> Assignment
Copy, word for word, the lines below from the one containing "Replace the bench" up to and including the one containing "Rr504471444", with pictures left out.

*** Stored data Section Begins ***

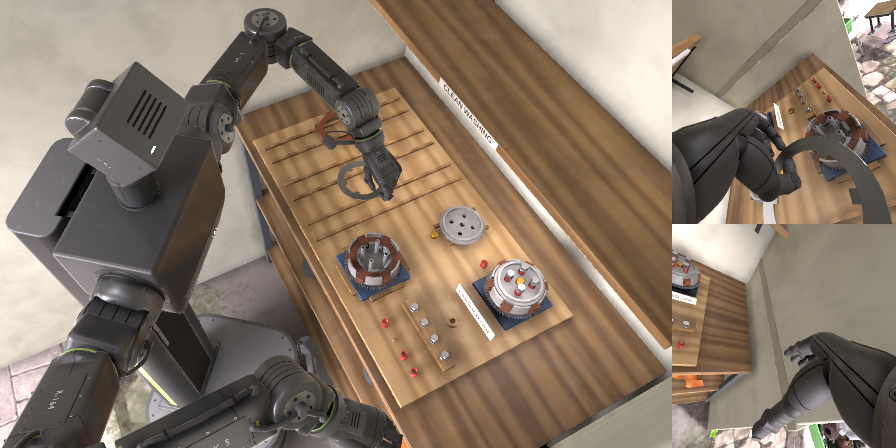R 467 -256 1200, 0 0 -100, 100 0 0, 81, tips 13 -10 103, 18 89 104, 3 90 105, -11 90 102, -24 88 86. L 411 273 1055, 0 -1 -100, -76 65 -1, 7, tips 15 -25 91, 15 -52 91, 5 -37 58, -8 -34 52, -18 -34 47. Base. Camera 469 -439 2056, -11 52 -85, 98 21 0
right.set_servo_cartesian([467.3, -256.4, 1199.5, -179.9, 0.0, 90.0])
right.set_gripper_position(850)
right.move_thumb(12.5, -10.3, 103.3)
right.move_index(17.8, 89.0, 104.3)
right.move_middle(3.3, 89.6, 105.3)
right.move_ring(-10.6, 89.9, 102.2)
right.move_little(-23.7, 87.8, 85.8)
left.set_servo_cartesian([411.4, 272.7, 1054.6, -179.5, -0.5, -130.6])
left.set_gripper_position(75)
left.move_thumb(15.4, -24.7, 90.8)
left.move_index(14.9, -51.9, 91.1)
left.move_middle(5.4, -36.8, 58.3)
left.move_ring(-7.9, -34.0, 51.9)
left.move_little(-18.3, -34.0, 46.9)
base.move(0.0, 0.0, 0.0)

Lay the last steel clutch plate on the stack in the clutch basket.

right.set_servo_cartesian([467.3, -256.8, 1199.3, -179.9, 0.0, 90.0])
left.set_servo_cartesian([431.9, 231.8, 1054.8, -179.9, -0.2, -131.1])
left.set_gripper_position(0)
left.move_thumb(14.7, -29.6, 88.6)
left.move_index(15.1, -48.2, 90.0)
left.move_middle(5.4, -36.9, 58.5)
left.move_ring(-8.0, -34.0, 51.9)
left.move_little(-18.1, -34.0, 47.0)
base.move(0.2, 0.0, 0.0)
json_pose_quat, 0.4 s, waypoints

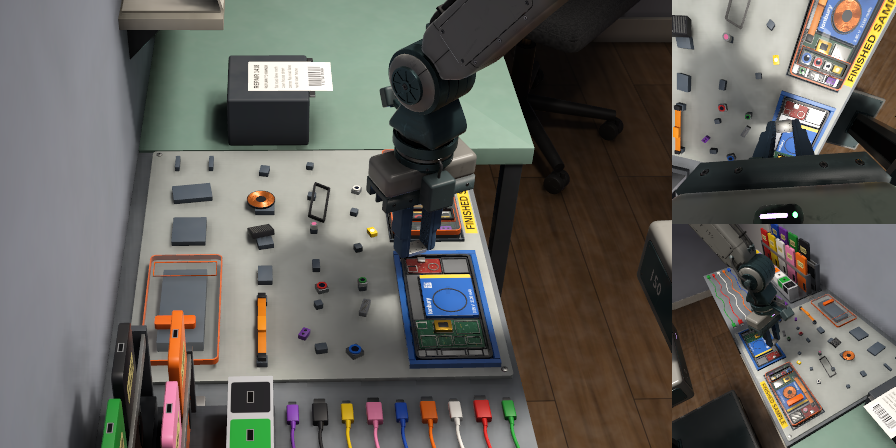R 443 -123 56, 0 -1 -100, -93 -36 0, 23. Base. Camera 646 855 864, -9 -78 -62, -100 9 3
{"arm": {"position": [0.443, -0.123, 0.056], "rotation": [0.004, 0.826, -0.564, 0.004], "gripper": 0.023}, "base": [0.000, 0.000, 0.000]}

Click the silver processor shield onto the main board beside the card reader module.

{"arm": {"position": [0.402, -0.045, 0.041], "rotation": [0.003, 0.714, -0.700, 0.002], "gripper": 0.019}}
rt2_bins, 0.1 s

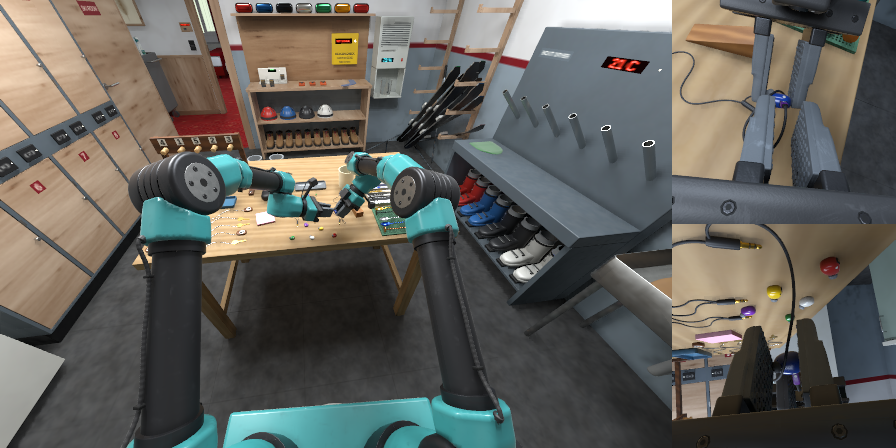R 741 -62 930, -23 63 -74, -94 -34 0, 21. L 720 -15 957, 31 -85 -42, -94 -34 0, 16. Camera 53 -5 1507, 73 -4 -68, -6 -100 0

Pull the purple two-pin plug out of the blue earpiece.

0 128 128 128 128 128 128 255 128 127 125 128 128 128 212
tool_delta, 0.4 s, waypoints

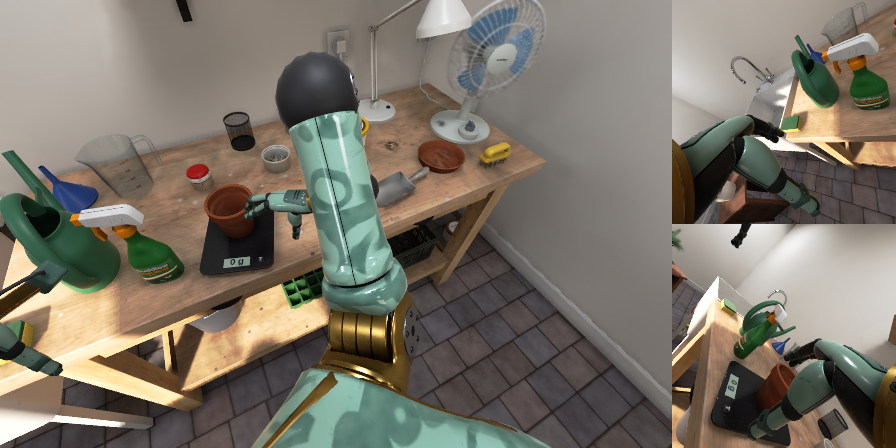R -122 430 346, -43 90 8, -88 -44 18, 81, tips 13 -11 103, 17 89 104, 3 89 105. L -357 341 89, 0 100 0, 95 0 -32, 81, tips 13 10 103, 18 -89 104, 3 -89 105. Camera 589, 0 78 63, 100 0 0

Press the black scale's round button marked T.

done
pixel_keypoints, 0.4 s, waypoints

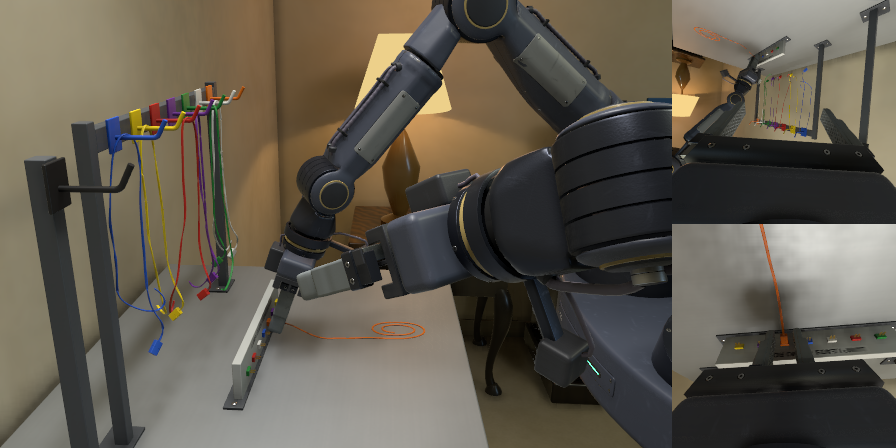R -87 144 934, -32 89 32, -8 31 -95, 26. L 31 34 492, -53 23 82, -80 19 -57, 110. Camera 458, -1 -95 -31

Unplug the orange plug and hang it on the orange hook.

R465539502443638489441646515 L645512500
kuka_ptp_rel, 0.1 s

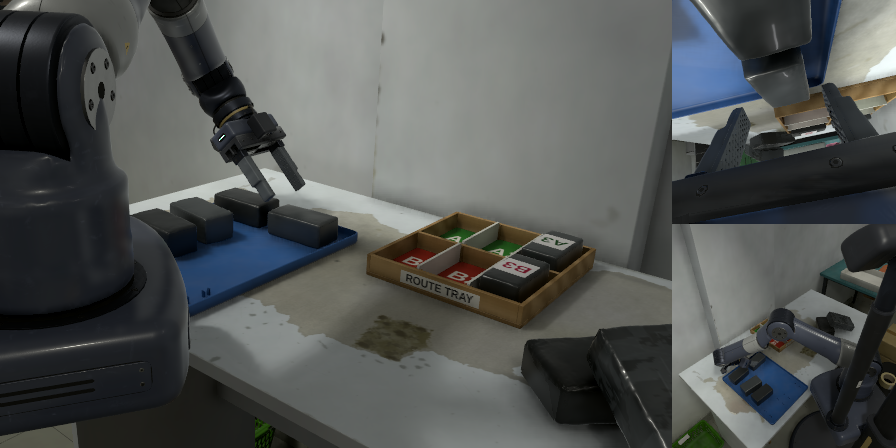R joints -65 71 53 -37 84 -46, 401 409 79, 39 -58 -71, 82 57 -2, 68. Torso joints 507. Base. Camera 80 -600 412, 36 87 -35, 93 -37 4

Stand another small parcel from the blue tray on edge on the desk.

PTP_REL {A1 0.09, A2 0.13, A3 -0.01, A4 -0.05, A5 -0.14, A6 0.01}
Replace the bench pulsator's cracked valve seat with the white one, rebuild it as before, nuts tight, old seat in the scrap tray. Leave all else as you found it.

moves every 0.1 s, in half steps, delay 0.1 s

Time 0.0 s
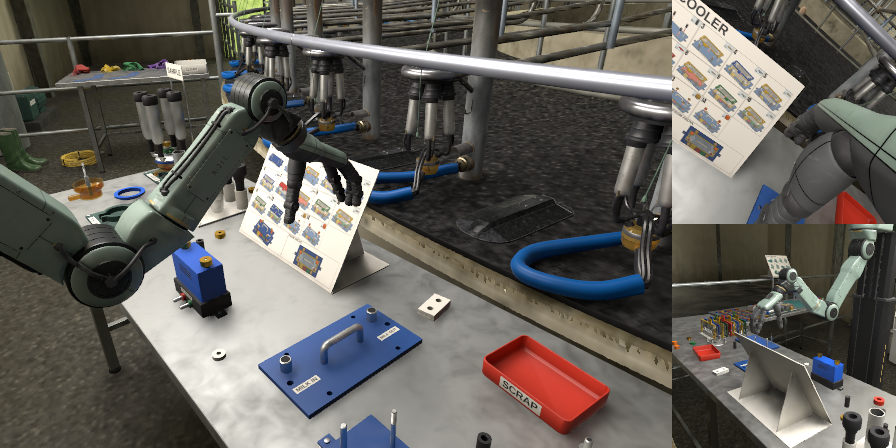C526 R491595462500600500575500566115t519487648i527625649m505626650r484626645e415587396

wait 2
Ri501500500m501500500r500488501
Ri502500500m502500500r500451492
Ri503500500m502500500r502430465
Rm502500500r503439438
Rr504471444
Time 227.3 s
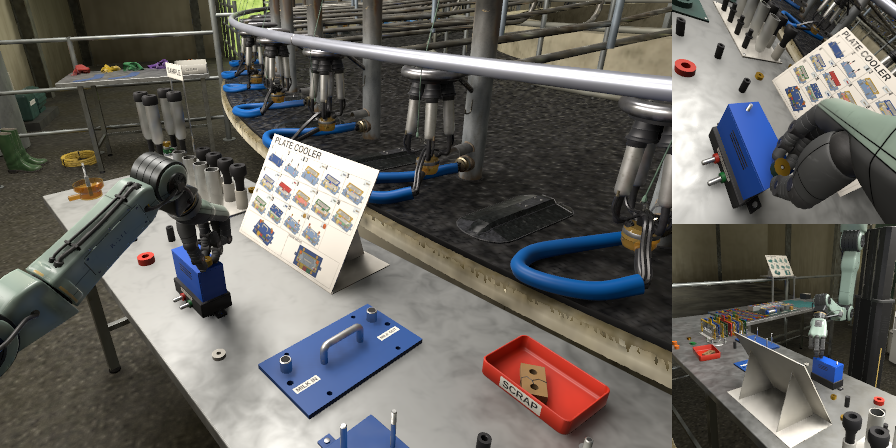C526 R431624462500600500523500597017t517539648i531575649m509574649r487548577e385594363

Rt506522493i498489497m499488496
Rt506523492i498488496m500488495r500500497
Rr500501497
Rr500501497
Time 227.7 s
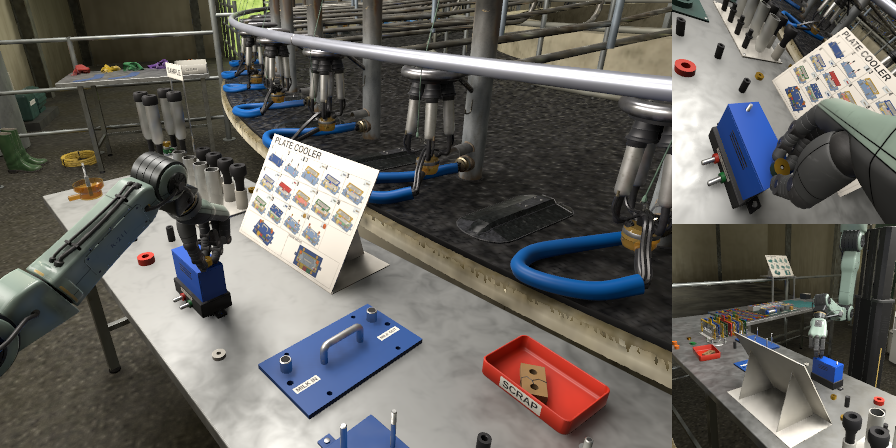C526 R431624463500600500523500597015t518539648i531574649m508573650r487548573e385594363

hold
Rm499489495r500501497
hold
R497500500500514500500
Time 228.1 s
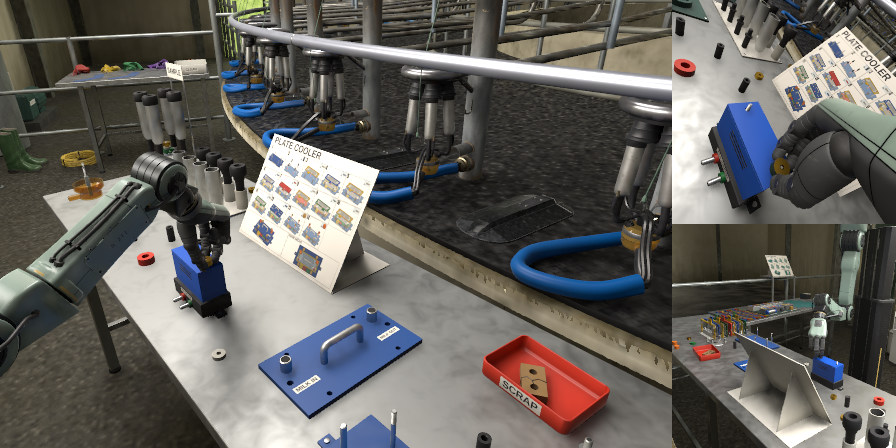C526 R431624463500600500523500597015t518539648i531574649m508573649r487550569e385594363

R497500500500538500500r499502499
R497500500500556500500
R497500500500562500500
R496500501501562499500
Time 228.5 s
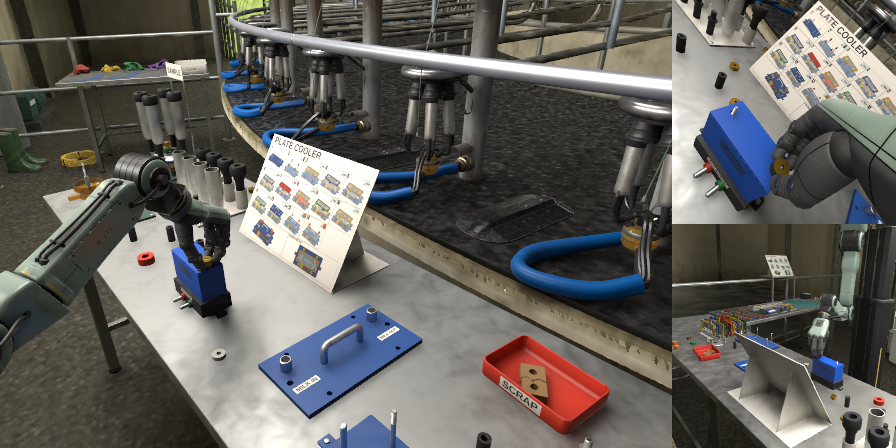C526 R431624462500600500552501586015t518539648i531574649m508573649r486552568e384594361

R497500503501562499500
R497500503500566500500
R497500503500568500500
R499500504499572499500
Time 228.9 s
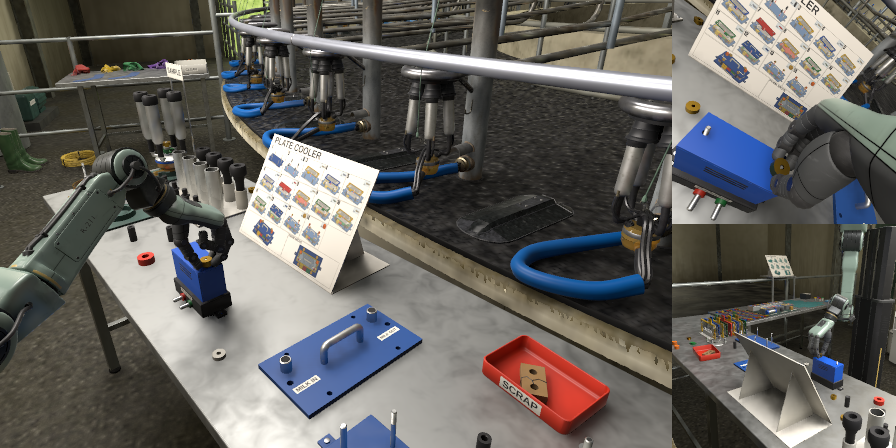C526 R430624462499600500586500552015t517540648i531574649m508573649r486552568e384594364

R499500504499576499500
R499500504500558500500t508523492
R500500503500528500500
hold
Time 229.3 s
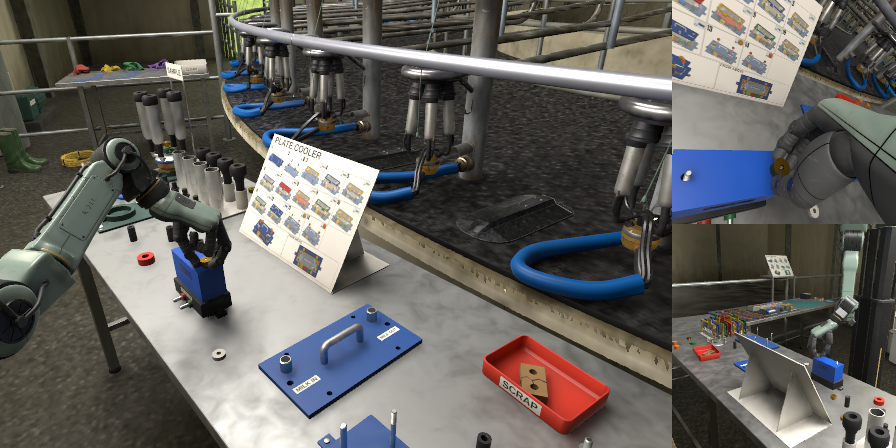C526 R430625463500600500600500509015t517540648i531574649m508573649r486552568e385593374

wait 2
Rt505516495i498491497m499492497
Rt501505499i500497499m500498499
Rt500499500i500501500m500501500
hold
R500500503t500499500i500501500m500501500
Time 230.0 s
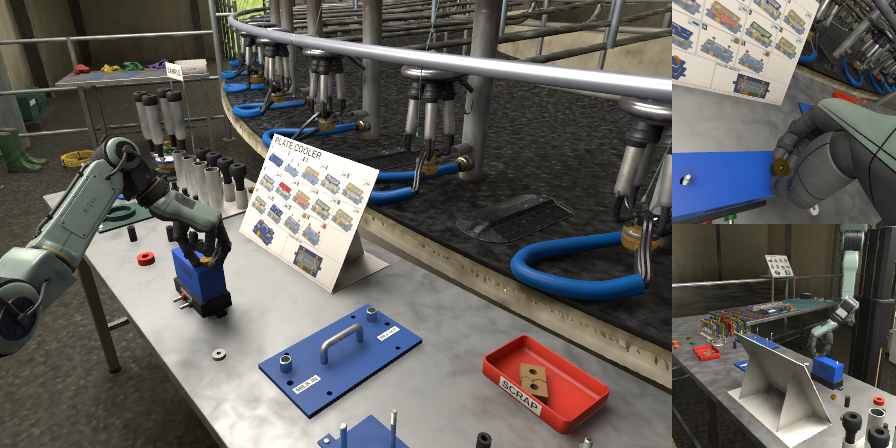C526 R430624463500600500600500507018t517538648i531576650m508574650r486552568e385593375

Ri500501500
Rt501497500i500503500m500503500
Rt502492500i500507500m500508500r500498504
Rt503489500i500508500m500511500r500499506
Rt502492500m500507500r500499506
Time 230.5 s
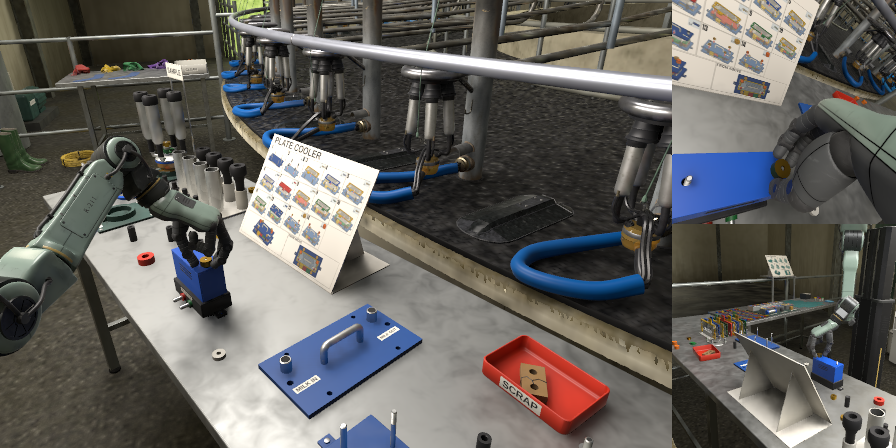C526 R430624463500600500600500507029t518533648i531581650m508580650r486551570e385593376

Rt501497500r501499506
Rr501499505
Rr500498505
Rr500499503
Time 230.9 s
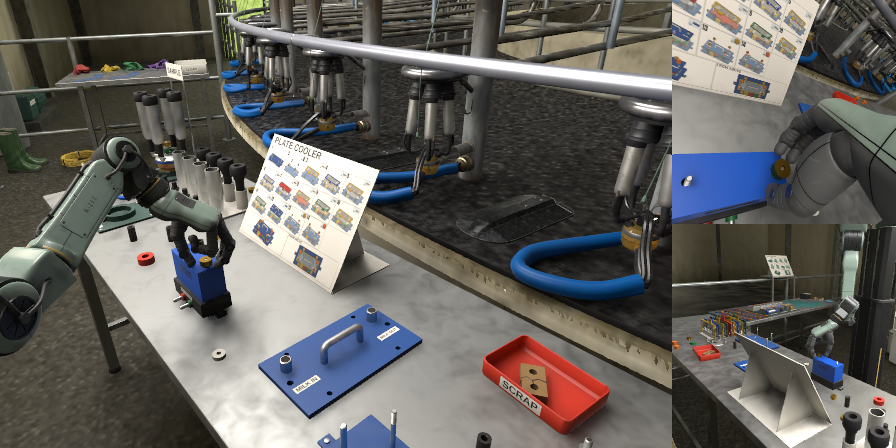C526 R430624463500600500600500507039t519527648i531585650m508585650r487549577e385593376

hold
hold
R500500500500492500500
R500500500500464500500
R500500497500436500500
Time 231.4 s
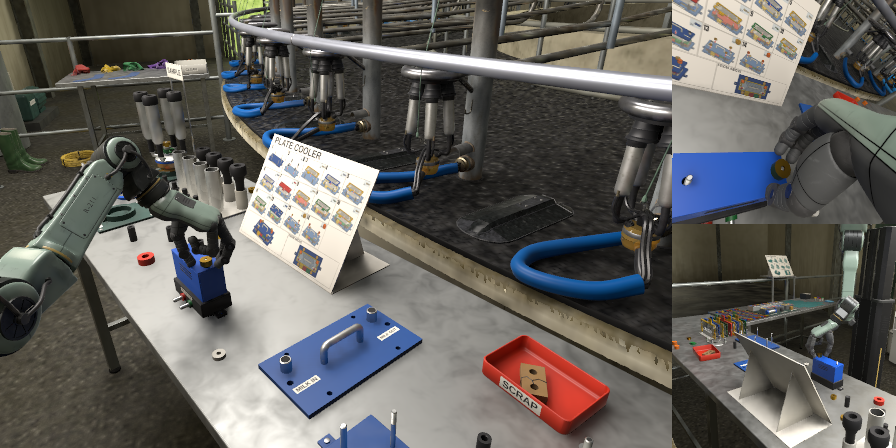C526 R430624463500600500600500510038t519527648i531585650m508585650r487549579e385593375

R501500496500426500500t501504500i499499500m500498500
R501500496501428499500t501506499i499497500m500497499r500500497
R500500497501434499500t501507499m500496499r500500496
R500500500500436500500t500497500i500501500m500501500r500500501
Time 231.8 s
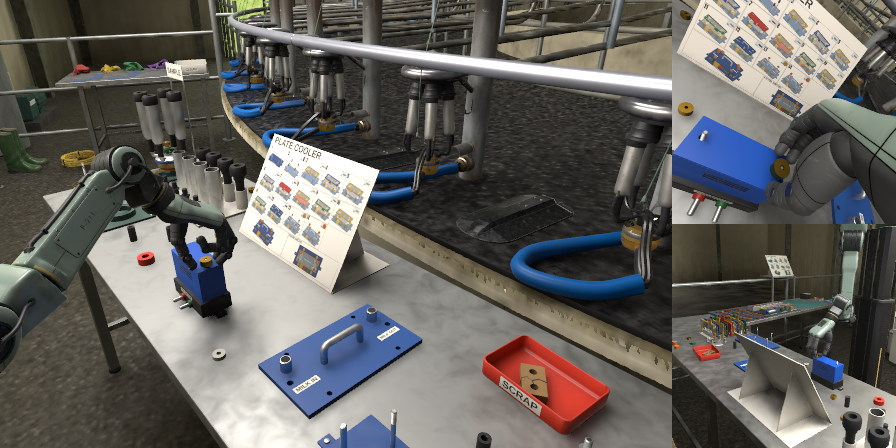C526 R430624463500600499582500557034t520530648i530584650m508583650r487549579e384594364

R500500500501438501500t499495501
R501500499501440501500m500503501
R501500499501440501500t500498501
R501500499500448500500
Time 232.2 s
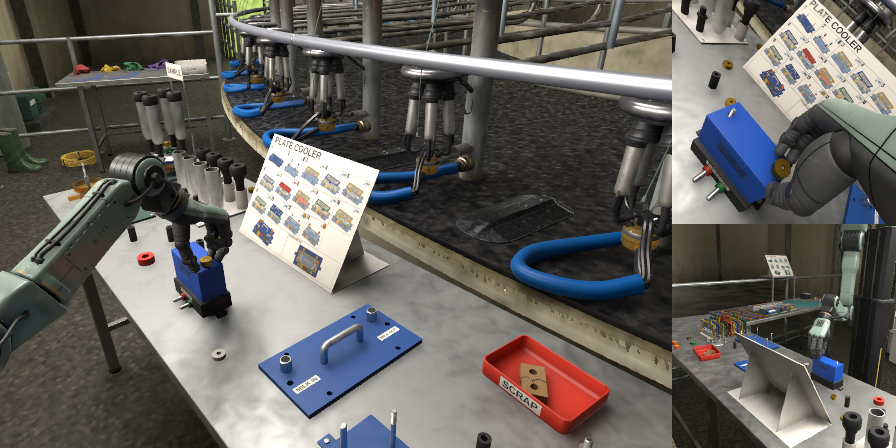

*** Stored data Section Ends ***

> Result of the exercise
Replace the bench pulsator's cracked valve seat with the white one, rebuild it as before, nuts tight, old seat in the scrap tray. Leave all else as you found it.

moves every 0.1 s, in half steps, delay 0.1 s

Time 0.0 s
C526 R491595462500600500575500566115t519487648i527625649m505626650r484626645e415587396

wait 2
Ri501500500m501500500r500488501
Ri502500500m502500500r500451492
Ri503500500m502500500r502430465
Rm502500500r503439438
Rr504471444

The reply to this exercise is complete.